Keats had first-hand experience of serious illness and death. His father died after falling from a horse, and his mother and uncle died of what was called ‘an unspecified decline.’ Keat’s only brother Tom was to die of tuberculosis in December 1818. Keats nursed his brother through his final months catching the deadly virus in the process. Keats’ disease became apparent early in 1820. Known as consumption in those days the disease was common, distressing and lethal.
Keats Early Life
Aged just 14 years old Keats was apprenticed to the family’s doctor, Thomas Hammond. In the summer of 1810, Keats moved in above Hammond’s surgery in Edmonton, North London. While an apprentice, Keats would have performed such tasks as making up medicines, cleaning the surgery, preparing leeches (blood-sucking worms that were used to bleed patients), and bookkeeping. As he progressed he may have moved on to dressing wounds, drawing teeth and visiting the sick.

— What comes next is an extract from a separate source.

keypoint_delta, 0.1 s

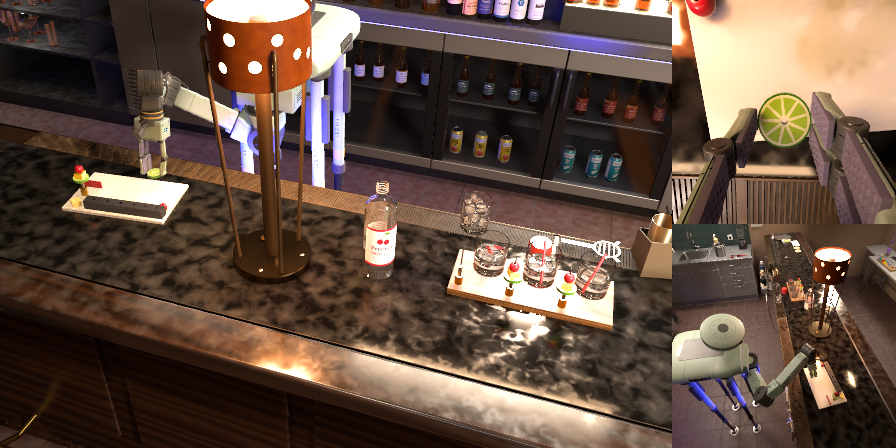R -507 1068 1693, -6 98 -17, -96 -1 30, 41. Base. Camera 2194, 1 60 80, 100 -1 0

Keats’s poetry received some harsh criticism form literary snobs because he was an apothecary. Having such a profession was seen by some to be beneath the dignity of a poet. The Tory critic John Gibson Lockhart, writing anonymously in Blackwood’s Edinburgh Magazine, Lockhart advised Keats that ‘It is a better and a wiser thing to be a starved apothecary than a starved poet.’
He seems to have left before his apprenticeship was completed, but he had done enough to satisfy the requirements of the 1815 Apothecaries Act, which came in while Keats was in the next stage of his training at Guy’s Hospital. Keats entered Guy’s Hospital as a student on 1 October 1815 and, with incredible speed, was promoted to the role of ‘dresser’ on 29 October 1815, less than a month after he had arrived at the hospital and just before he turned 20.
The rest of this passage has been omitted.